Esta andanada -secundada desde plataformas como El Mundo, la COPE
o La Razón, reedita una nueva guerra mediática sólo
comparable a la librada en 1996, cuando el llamado "sindicato del
crimen" consiguió desalojar del poder a los socialistas catapultando
al propio Aznar hacia la presidencia del Gobierno.
Por Fermín
Núñez
La
victoria del PSOE en las elecciones generales del 14-M ha levantado ampollas
en las filas de sus adversarios populares, que no parecen dispuestos a
aceptar su derrota así como así.

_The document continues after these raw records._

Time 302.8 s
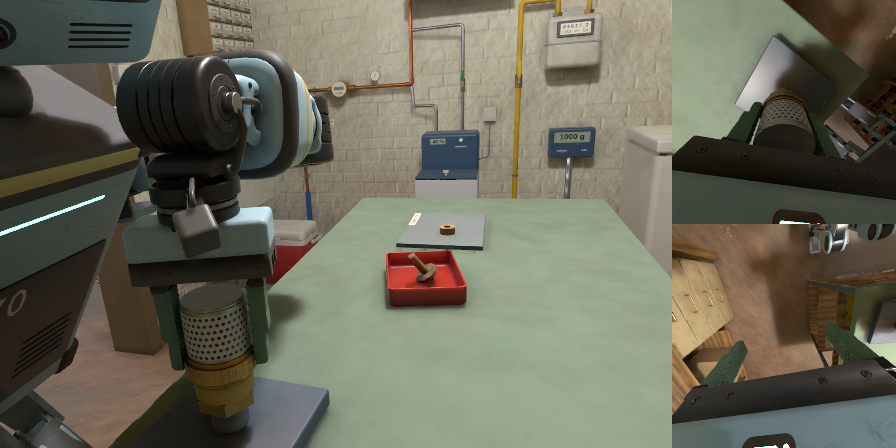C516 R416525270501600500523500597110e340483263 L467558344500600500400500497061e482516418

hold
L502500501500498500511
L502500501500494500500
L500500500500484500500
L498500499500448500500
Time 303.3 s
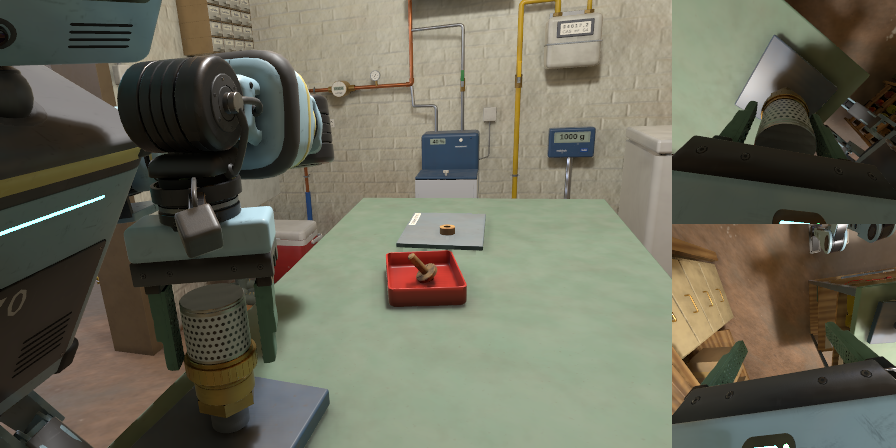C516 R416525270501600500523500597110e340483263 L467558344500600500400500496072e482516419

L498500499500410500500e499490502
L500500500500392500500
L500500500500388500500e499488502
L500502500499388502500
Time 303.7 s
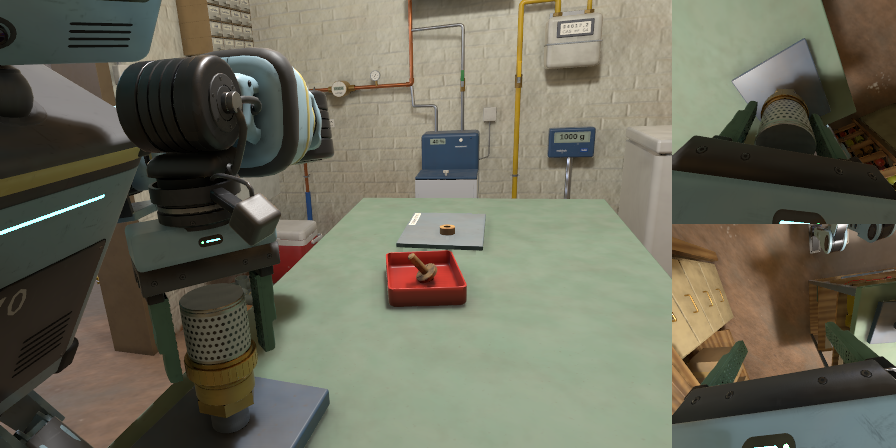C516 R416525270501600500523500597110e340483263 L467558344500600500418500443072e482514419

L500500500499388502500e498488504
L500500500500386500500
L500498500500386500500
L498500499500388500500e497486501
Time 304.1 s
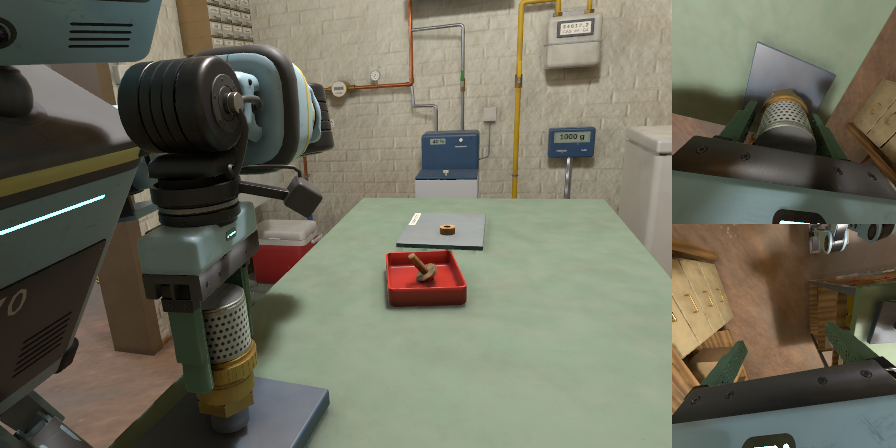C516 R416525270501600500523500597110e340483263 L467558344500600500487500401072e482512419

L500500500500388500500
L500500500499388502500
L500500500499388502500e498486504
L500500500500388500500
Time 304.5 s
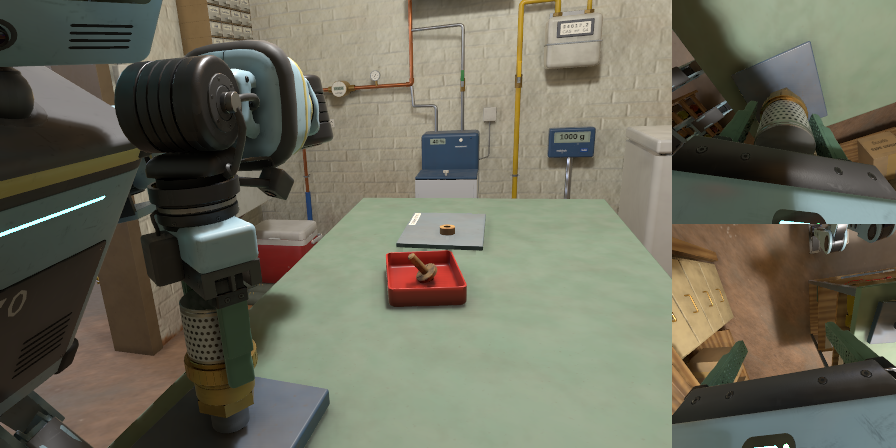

Lejos de admitir el más
pequeño atisbo de error en su gestión de la campaña
y la crisis posterior a los terribles atentados que la salpicaron, los
dirigentes populares han orquestado una nueva guerra mediática
contra el grupo Prisa de Jesús de Polanco, a quien, paradójicamente,
acusan de haber fraguado una conspiración mediática similar
a la que ellos mismos idearon en 1996 para desbancar del poder al socialista
Felipe González, y que llevaron a cabo gracias al grupo de periodistas
conocido como "sindicato del crimen", cuyos supervivientes secundan
ahora estas graves imputaciones al grupo de Polanco.

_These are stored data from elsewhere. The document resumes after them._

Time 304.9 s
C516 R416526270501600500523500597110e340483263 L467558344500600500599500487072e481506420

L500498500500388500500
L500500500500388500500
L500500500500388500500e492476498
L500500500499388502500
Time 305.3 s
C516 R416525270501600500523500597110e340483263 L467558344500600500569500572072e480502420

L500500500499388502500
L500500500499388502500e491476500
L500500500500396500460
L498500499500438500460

El epicentro de la contienda está formado por la Cadena Ser, El
País y CNN+, todos ellos pertenecientes a Prisa, a los que
se culpa de haber manipulado la información inmediatamente posterior
a los atentados con el objetivo de crear un clima desfavorable al PP que
habría tenido su máximo exponente en las manifestaciones
espontáneas celebradas en toda España durante la jornada
de reflexión.
A pesar de que la mayoría de los medios de todo el mundo se han
hecho eco de la dudosa gestión del Gobierno de los actos terroristas
del 11-M cometidos en Madrid (incidiendo en el empeño con que el
Ejecutivo se los atribuyó a ETA cuando, con el paso de las horas,
todos los indicios fueron identificándolos con algún grupo
islámico), los miembros del PP han encontrado en Prisa el cabeza
de turco ideal para intentar levantar una cortina de humo sobre su proceder
y su posterior debacle en las urnas. El principal grupo de comunicación
del país es considerado desde hace años el enemigo mediático
de Aznar. No en vano, en su primera etapa como presidente de Gobierno,
éste intentó por todos los medios contrarrestar la influencia
de Prisa, creando un gran grupo competidor en torno a la Telefónica
de Juan Villalonga. Junto a ello, sus aliados mediáticos intentaron
también implicara Jesús de Polanco en un presunto delito
que estuvo a punto de llevarle a la cárcel, gracias a la actuación
del juez Javier Gómez de Liaño, que posteriormente fue acusado
de prevaricación, retirado de la carrera judicial y finalmente
indultado por Aznar.
De nuevo, como entonces, el PP ha asumido el papel de víctima de
Polanco y los medios afines al Gobierno en funciones -los mismos que ayudaron
a Aznar a conseguir el poder-, han secundado el enfado por la derrota
electoral cargando las tintas contra Prisa.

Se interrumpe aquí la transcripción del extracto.